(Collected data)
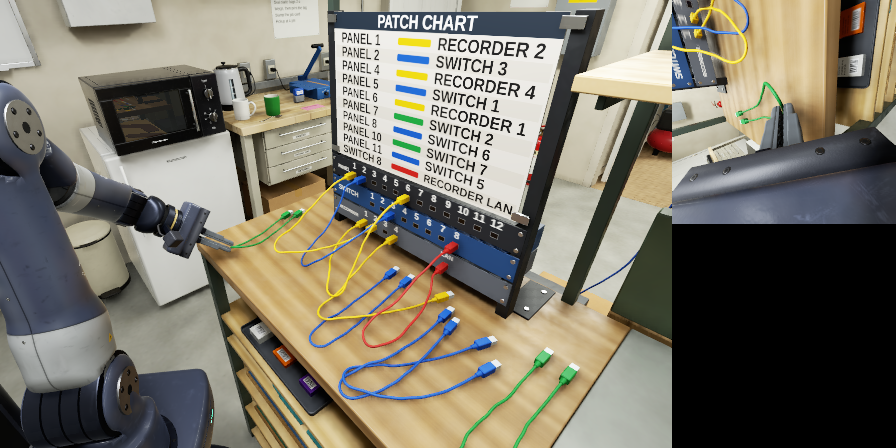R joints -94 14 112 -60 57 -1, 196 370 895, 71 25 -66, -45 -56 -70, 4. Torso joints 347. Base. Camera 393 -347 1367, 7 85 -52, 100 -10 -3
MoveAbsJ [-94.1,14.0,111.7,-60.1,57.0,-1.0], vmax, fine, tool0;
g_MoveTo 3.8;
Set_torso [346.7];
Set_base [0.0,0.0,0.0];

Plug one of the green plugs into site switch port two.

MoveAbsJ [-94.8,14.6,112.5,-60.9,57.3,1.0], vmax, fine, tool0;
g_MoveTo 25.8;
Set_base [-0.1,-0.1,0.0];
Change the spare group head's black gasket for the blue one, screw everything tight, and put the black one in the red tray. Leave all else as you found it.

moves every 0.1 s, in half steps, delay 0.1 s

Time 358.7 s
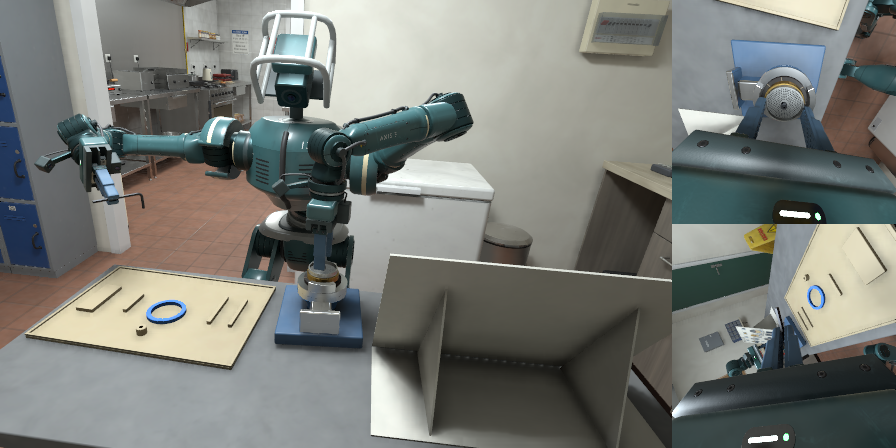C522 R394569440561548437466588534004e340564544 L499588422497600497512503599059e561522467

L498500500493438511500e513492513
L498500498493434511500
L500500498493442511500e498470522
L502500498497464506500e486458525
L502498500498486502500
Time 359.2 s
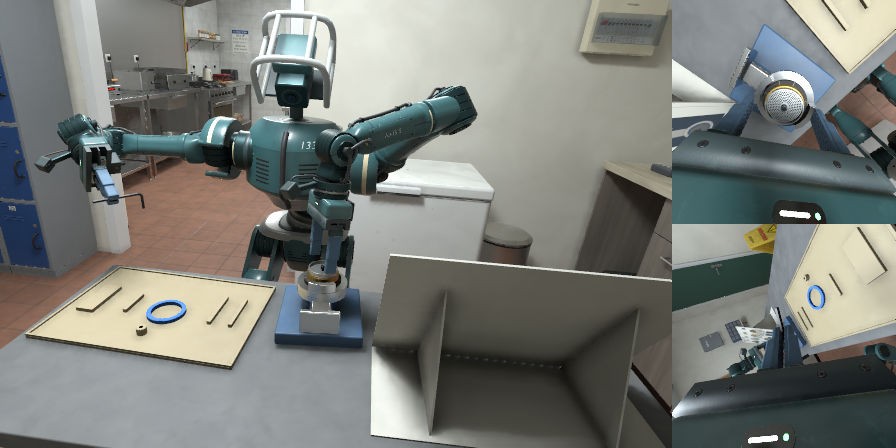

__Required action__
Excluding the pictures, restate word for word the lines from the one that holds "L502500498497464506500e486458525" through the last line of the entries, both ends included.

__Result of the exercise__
L502500498497464506500e486458525
L502498500498486502500
Time 359.2 s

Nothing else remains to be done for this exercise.